Dés le crépuscule, l’orchestre monté sur une estrade de fortune près du terrain de sport lance le bal populaire. La musique aux basses saturées se répand, fait frémir les anciens et les baies vitrées de nos salles de cours. Les projecteurs balayent l’assemblée qui s’agite dans des pas de danse approximatifs puis inondent les murs gris de l’école, les colorient de rouge, vert ou jaune stroboscopiques. Il est temps de cracher tout cela dans une joie singulière, les gens se coagulent et se noient dans une foule compacte et mouvante. La cravate côtoie le short, le petit, le grand, le jeune, le vieux. Aux sons entêtants de la chenille, ils se séparent et les mains sur les hanches serpentent longuement entre les allées. Puis, fourbus, s’agglutinent à nouveau autour de la buvette pour étancher leur soif avec des canettes en fer et se remettre du parcours en canard imposé par les rythmes de Bézu. Se succèdent alors le bal masqué de la compagnie créole avec autant de Colombine que d’Arlequin, les démons de minuit pour une nuit de folie, la cucaracha, la lambada, la socca, et autres danses en « a » qui transforment le bitume froid de la cour en discothèque endiablée.
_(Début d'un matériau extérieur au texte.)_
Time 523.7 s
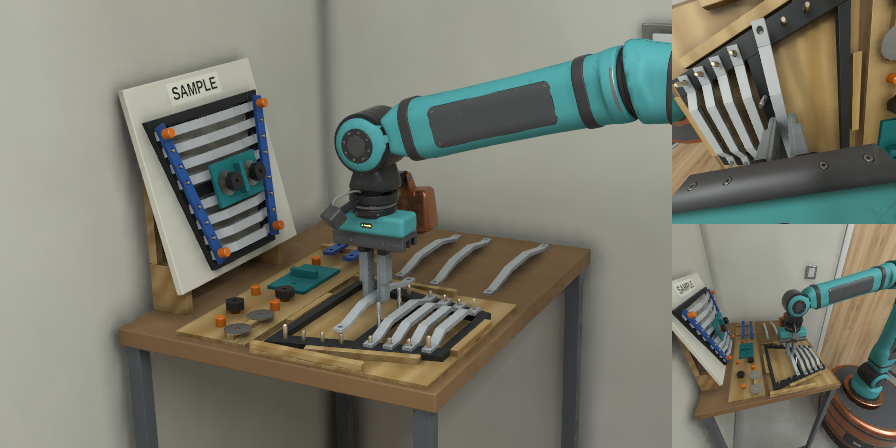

Au fil de la soirée, la dispersion redonne son aspect ordinaire à l’école. Les lumières finissent par s’éteindre et les murs redeviennent gris, le fumet disparaît dans les braises à l’agonie et la buvette vide ses canettes dans des comportes en plastique. Les politiques sont partis depuis longtemps, restent quelques parents pour aider au rangement et nous qui errons dans les toilettes ou sous l’estrade de l’orchestre. La fête est finie mais peu importe : oubliés devoirs et contrôles, colles et bulletins trimestriels, professeurs et pions ! Nous sommes désormais en vacances.